The area of a triangle formed by a tangent to the curve $2 x y=a^2$ and the coordinate axes, is

$a^2$

Let $P(x_1, y_1)$ be a point on the curve

$2 x y=a^2$                  .....(i)

Then,

$2 x_1 y_1=a^2$                  .....(ii)

Now,

$2 x y=a^2 \Rightarrow 2\left(x \frac{d y}{d x}+y\right)=0 \Rightarrow \frac{d y}{d x}=-\frac{y}{x} \Rightarrow\left(\frac{d y}{d x}\right)_P=-\frac{y_1}{x_1}$

The equation of the tangent to (i) at $P(x_1, y_1)$ is

$y-y_1=-\frac{y_1}{x_1}\left(x-x_1\right)$

$\Rightarrow x_1 y-x_1 y_1=-x y_1+x_1 y_1$

$\Rightarrow x y_1+y x_1=2 x_1 y_1 \Rightarrow x y_1+y x_1=a^2$      [Using (ii)]

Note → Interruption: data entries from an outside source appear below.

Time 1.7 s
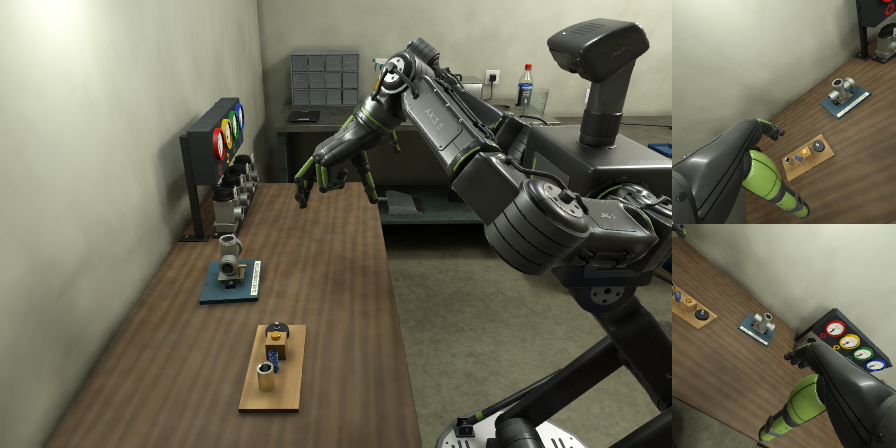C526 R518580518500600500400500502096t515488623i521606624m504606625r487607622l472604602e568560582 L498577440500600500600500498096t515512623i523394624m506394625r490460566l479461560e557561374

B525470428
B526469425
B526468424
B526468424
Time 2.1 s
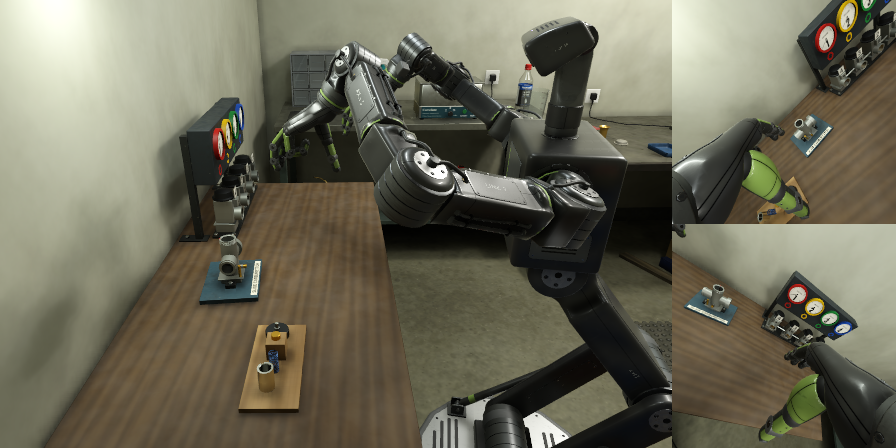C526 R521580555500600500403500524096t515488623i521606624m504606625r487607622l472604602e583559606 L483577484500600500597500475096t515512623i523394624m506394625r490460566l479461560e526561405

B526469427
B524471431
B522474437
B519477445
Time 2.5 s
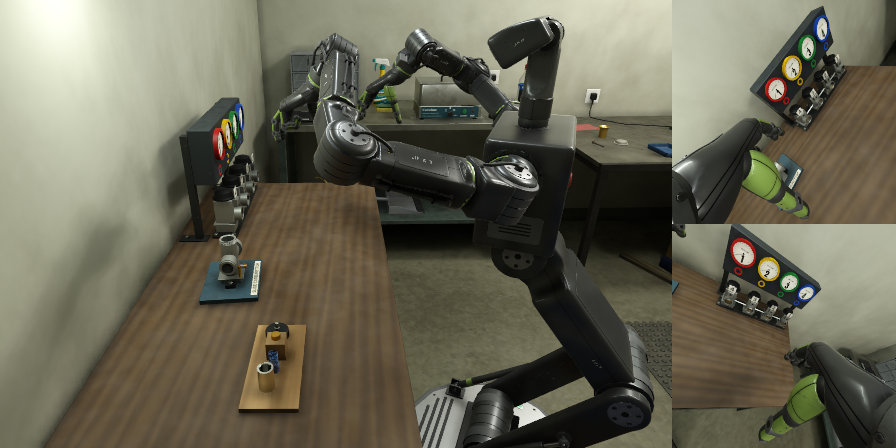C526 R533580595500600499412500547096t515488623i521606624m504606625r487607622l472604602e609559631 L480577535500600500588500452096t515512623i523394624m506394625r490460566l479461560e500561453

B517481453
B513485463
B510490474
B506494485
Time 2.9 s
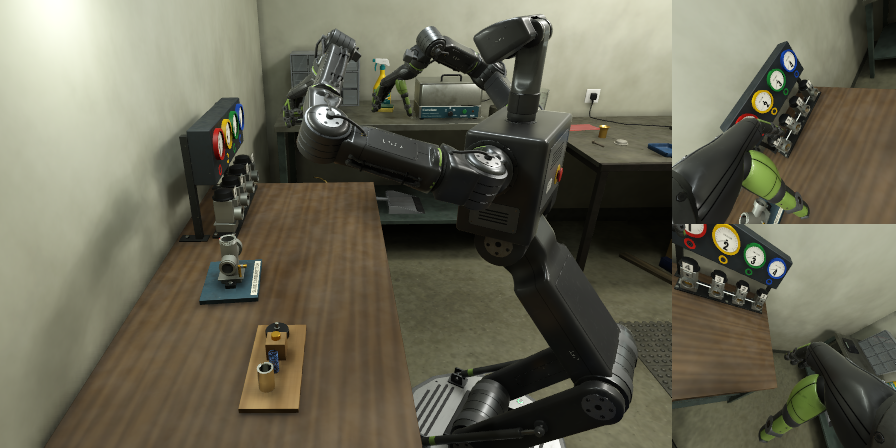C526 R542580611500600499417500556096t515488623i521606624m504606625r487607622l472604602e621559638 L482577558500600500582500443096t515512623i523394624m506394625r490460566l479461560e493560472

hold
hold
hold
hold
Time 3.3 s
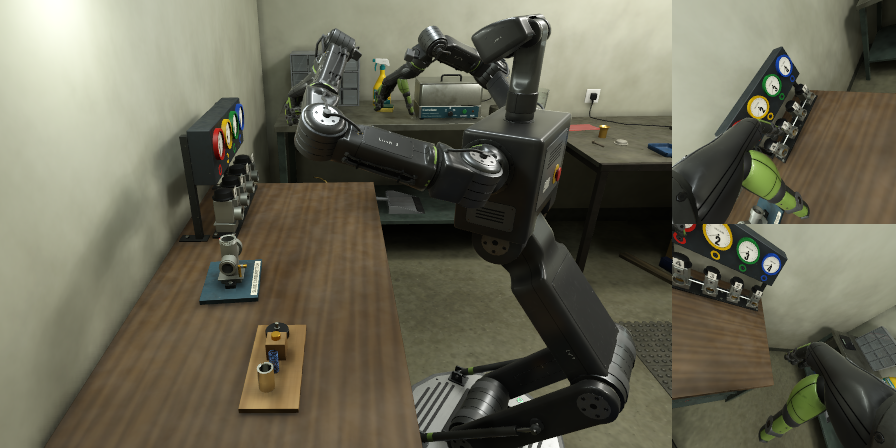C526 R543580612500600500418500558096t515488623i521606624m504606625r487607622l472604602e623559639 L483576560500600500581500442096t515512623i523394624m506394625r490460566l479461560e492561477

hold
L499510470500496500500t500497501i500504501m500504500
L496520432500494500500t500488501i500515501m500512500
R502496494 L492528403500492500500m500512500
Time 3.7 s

This tangent meets the coordinate axes at

$A\left(a^2 / y_1, 0\right)$ and $B\left(0, a^2 / x_1\right)$

∴  Area of $\triangle O A B=\frac{1}{2} \times O A \times O B$

⇒  Area of $\triangle OAB=\frac{1}{2} \times \frac{a^2}{y_1} \times \frac{a^2}{x_1}=\frac{a^4}{2 x_1 y_1}=a^2$          [Using (i)]